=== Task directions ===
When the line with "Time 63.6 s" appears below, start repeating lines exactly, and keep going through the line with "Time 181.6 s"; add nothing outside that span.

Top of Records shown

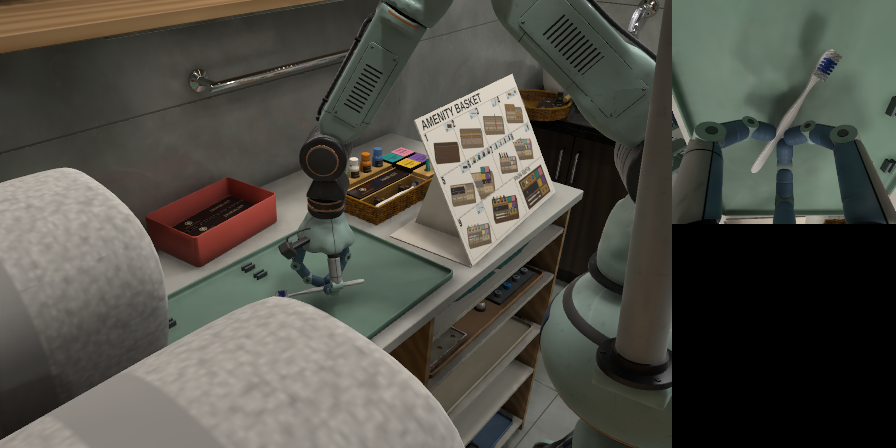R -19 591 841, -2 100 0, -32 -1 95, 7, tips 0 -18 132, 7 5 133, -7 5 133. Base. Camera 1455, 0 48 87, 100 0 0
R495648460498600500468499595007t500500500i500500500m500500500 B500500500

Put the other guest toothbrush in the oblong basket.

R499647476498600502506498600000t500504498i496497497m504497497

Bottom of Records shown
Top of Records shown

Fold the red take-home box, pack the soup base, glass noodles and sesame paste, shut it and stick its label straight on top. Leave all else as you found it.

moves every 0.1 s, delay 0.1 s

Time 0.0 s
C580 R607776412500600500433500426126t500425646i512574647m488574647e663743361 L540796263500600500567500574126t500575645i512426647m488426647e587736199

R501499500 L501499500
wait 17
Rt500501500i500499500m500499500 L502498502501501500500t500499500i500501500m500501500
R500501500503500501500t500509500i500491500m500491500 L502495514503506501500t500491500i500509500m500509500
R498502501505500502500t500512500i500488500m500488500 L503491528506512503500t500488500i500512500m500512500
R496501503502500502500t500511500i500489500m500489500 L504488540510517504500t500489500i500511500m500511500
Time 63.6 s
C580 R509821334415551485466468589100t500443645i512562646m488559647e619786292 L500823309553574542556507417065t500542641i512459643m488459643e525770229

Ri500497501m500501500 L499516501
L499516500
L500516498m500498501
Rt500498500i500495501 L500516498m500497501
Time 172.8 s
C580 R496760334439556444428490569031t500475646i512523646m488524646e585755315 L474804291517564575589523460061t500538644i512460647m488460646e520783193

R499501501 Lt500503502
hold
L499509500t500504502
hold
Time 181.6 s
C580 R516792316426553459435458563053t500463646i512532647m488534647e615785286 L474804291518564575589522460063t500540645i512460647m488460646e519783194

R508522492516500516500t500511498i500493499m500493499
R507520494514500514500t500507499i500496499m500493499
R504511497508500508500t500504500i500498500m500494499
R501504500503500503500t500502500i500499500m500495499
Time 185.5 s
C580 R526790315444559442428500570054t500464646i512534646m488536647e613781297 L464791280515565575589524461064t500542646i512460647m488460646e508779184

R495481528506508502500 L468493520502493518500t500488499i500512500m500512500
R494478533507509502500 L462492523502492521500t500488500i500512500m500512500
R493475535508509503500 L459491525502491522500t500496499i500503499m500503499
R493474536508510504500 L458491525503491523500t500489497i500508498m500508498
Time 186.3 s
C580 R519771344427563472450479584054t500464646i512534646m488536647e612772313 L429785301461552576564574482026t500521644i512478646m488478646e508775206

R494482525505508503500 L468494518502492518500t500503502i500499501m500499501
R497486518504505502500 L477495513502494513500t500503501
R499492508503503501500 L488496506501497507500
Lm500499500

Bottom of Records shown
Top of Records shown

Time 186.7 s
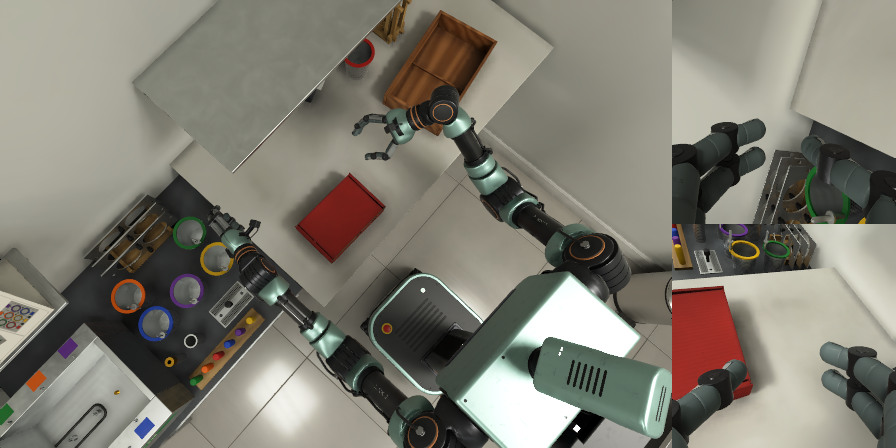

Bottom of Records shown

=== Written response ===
Time 63.6 s
C580 R509821334415551485466468589100t500443645i512562646m488559647e619786292 L500823309553574542556507417065t500542641i512459643m488459643e525770229

Ri500497501m500501500 L499516501
L499516500
L500516498m500498501
Rt500498500i500495501 L500516498m500497501
Time 172.8 s
C580 R496760334439556444428490569031t500475646i512523646m488524646e585755315 L474804291517564575589523460061t500538644i512460647m488460646e520783193

R499501501 Lt500503502
hold
L499509500t500504502
hold
Time 181.6 s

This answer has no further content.